On the 19th of May, 2001 Charlie and Jack, Juniors at the University of Wisconsin at Madison, invite the three girls from downstairs to hang out and try Jack's first successful attempt at home-brewed beer. The beer's pretty good - but in the morning something more extraordinary has occurred than Charlie's fumbling make-out session with his dream girl, Caroline. All five of them awake with a bit of a hangover and new abilities, right out of a comic book.
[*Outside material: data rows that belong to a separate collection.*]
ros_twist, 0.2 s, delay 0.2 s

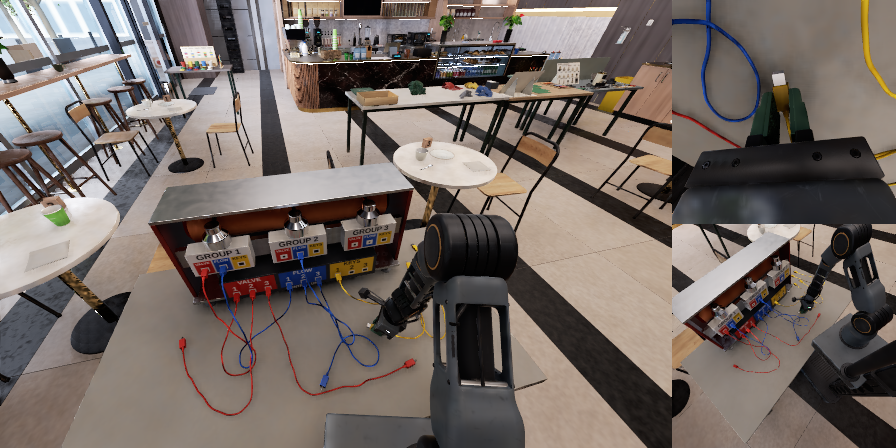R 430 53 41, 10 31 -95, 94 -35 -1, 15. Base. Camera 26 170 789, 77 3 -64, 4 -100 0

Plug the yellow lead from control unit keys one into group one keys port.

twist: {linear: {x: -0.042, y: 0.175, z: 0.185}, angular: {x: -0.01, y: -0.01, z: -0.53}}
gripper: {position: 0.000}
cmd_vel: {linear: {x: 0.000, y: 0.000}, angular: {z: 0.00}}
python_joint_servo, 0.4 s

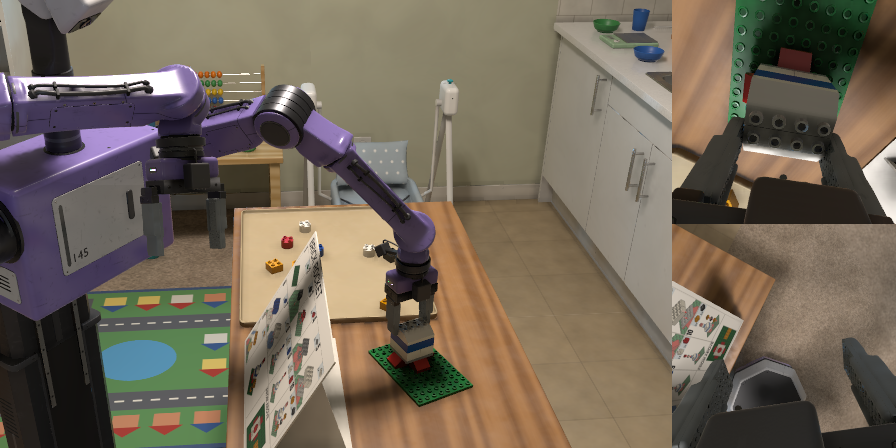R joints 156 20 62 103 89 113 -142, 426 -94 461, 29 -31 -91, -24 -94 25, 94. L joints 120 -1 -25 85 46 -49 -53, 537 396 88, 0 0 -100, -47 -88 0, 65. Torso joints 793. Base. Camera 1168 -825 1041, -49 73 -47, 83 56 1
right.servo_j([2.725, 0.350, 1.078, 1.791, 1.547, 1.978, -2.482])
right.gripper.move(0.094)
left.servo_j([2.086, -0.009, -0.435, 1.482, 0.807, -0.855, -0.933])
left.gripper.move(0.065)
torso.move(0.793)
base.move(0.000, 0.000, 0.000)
Each of them has gained one of the more typical powers from our dreams of wish-fulfillment. Caroline, who feels ignored by her globe-trotting cougar mom, can fly. Jack gets mistaken for a big clumsy lunkhead, but now the local farmboy and Chem major is the fastest man alive. Short, bookish study-grind Mary Beth can toss cars around like nerf balls. Charlie, a good-natured but vague and unfocused slob becomes a mind-reader. Harriet is the daughter of a Madison P.D. detective and is haunted by a horrible incident in her past, so she gets the relatively lame power of invisibility. Almost immediately they all decide to band together as a superhero team.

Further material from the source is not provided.